A couple days ago, Andrew posted a news item titled Sphinx goes billions to the Sphinx web site.
Last but not least, Powered By section, now at 113 sites and counting, was updated and restyled. I had long wondered how much Sphinx search queries are performed per month if we sum all the sites using it, and whether we already hit 1B page views per month or not. Being open-source, there's no easy way to tell. But now with the addition of craigslist to Powered By list I finally know that we do. Many thanks to Jeremy Zawodny who worked hard on making that happen, my itch is no more. :-)
Well, I guess the cat's out of the bag! My first project at Craigslist was replacing MySQL FULLTEXT indexing with Sphinx. It wasn't the easiest road in the world, for a variety of reasons, but we got it all working and it's been humming along very well ever since. And I learned a heck of a lot about both Sphinx and craigslist internals in the process too.
I'm not going to go into a lot of details on the implementation here, other than to say Sphinx is faster and far more resource efficient than MySQL was for this task.
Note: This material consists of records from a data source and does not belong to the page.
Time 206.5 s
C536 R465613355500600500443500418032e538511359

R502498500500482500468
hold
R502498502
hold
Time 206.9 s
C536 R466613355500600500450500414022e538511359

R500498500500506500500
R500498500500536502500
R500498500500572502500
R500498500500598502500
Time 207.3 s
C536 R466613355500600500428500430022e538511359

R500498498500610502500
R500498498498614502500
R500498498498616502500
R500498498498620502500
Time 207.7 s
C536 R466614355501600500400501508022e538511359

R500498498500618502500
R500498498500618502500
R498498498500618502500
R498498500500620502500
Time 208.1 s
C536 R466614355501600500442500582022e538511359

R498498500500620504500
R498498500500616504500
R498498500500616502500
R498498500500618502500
In the MySQL and Search and Craigslist talk I'm giving at the 2009 MySQL Users Conference, I'll go into a lot more detail about the unique problems we had and how we solved them.
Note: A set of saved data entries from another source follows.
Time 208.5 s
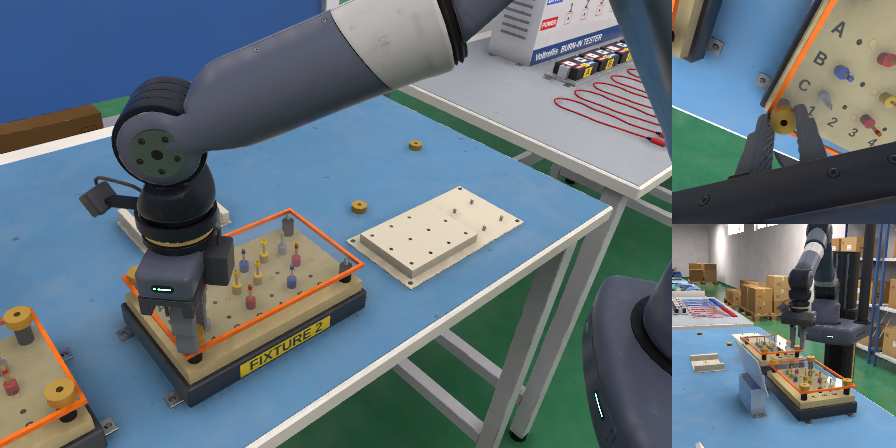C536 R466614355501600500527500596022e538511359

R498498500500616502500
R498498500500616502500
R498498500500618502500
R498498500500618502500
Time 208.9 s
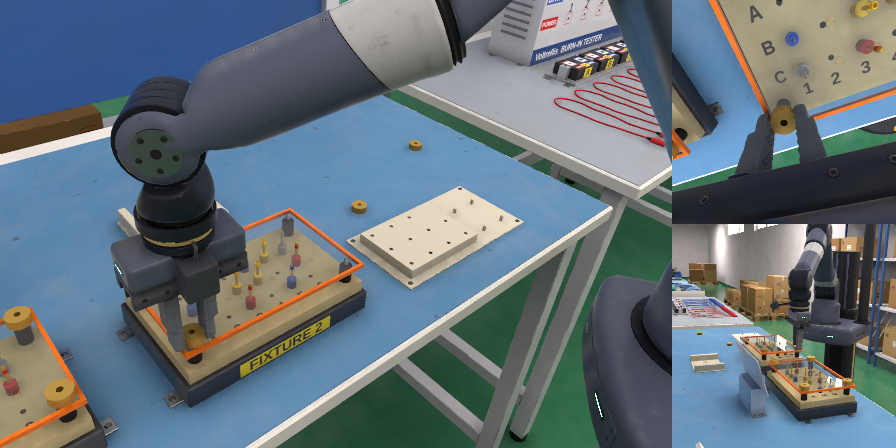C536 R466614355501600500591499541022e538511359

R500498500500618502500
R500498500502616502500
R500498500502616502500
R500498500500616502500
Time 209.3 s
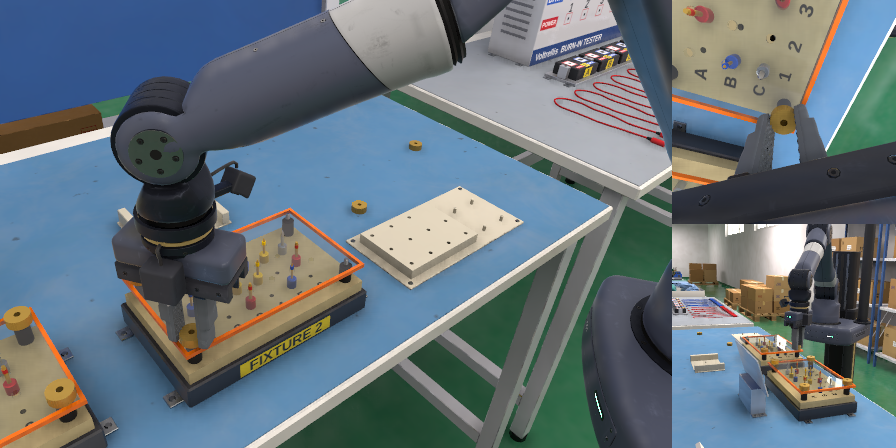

For what it's worth, the implementation isn't really done. I did update the search help page on the site to reflect some of the capabilities (hey, look! OR searches!) but there are features I have planned that I'd like to expose as time allows.
Posted by jzawodn at January 16, 2009 09:55 AM
Does Craigslist publish any aggregate statistics on cities or categories of ads?
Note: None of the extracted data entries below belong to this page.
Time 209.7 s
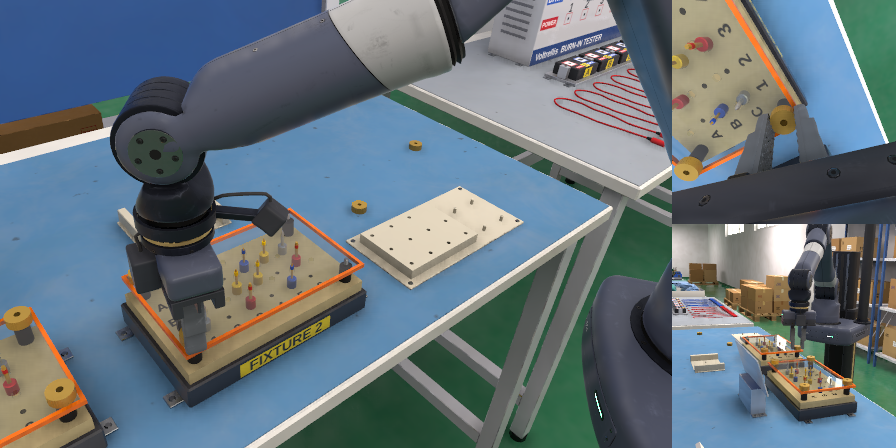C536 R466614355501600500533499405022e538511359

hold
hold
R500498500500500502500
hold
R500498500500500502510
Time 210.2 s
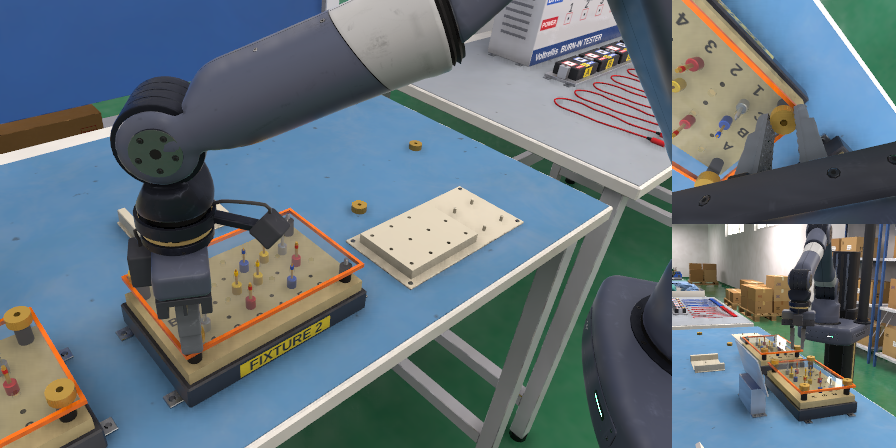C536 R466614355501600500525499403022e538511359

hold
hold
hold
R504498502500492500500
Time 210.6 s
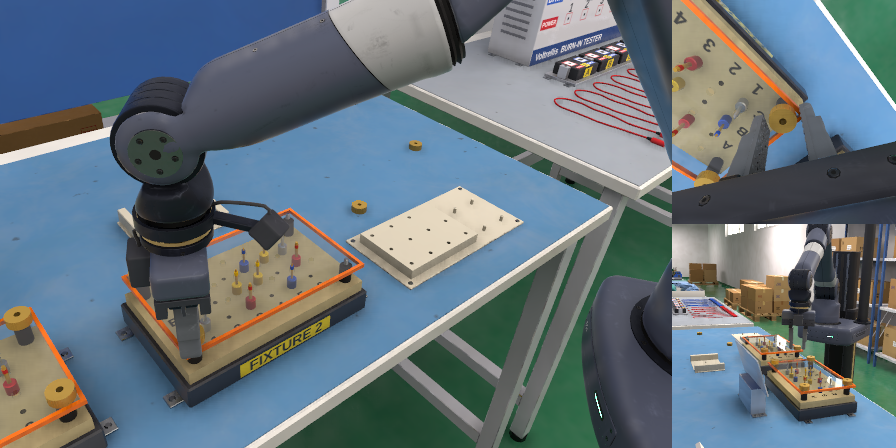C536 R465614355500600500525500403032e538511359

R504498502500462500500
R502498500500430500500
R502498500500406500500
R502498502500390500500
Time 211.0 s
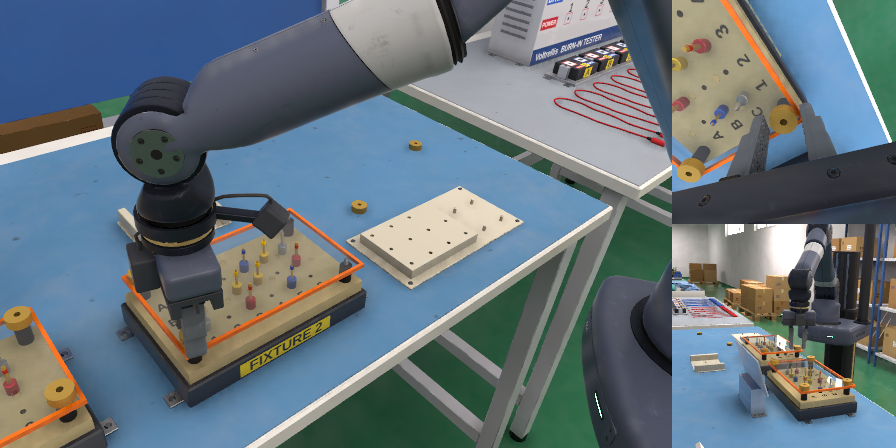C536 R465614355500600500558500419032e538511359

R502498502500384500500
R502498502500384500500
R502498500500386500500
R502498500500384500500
I am just a little curious, have you guys tried Apache Solr. If so, can you elaborate more on what were the factors that convinced you to prefer one over the other (Was tight integration with MySQL key to this decision?).
Sidarth:
I definitely looked at Solr but found out about it semi-late in the process. From the few days I tested it, I believe it also could have served us well. In fact, some of the techniques it uses for index replication are similar to those I developed around Sphinx.
I've deployed sites on both Sphinx and Lucene (the library that forms the foundation of Solr). Sphinx is easier to get started with, and has more sensible defaults. Lucene/Solr is more modular, and easier to customize.
Kai, i-gordiy -
Yes it does. It supports both SBCS and UTF-8 encodings and you can easily customize the charset to your liking.
Well, at least you got through it.
Misty Faucheux
Community Relations/Social Media Manager, Viscape.com
What about the relevancy tuning? How easy it is to do that in Sphinx?
Hi Jeremy
Could you tell me how fast Sphinx is at merging delta indexes into the primary index? Also, do you use mysql for tracking which posts need to be indexed and merged?
Thanks!
Tony
I've used Sphinx on some major production sites, it's much quicker then MySQL FULLTEXT and hugely expandable.
Can't wait for future releases
One thing you could look into if you have a chance is 'common' words. Craigslist automatically skips any short or common words in searches. This is good for obvious reasons. However, sometimes the short words are necessary. (ie Ford Model T - the T is important). Most search engines allow you to bypass the common words filter by adding a + before necessary words, or by enclosing a phrase in quotations.
Unfortunately, not only do these not work on craigslist, if the 'common' word is in quotes, it doesn't even show the message saying that it's removed it from the search! So if you search for "ford model t" in quotes, you'll get any "ford model" and no explanation as to why.
Anyway, thanks for listening, and keep up the good work!
Instead of depending on a plugin you can directly configure sphnix search to your search engine. i have already done it and its pretty simple see this post http://flexlearner.wordpress.com/2009/12/03/sphinx-search/
Hi,
I've been following most of your posts, but have encountered quite a sticky problem that I'm struggling to resolve...
I'm doing some product searches with Sphinx, but when searching model numbers, I can't come up with a way to cleverly resolve model numbers.
For e.g. if someone searches for a Sony Bravia KLV40V400A where the actual model number is KLV-40V400A, sphinx can't match it as it sees it as a whole word. I can do some clever processing by pre-parsing the KLV40V400A to something like "KLV KLV-40 KLV-40V400A KLV 40 V 400 A", etc. However pushing this through throws sphinx's weighting into chaos and I get more random products returned.
Have you ever attempted to solve such a problem with Craigslist?
Cheers,
Joe
Joe:
One technique is to remove the hyphen(s) from both the query and the source text at indexing time. It doesn't solve all problems but it does make "ford f-150" and "ford f150" come up for the same search.
Jeremy
Thanks. I'll see how that affects my situation.
Regards,
Joe
somewhat off-topic, but how does this site search all of craigslist? it's allofcraigs.com
@John
It uses a google custom search. Essentially it enters your query into google and adds 'site:craigslist.org' to make it search craigslist. Adds a few extras too as I recall.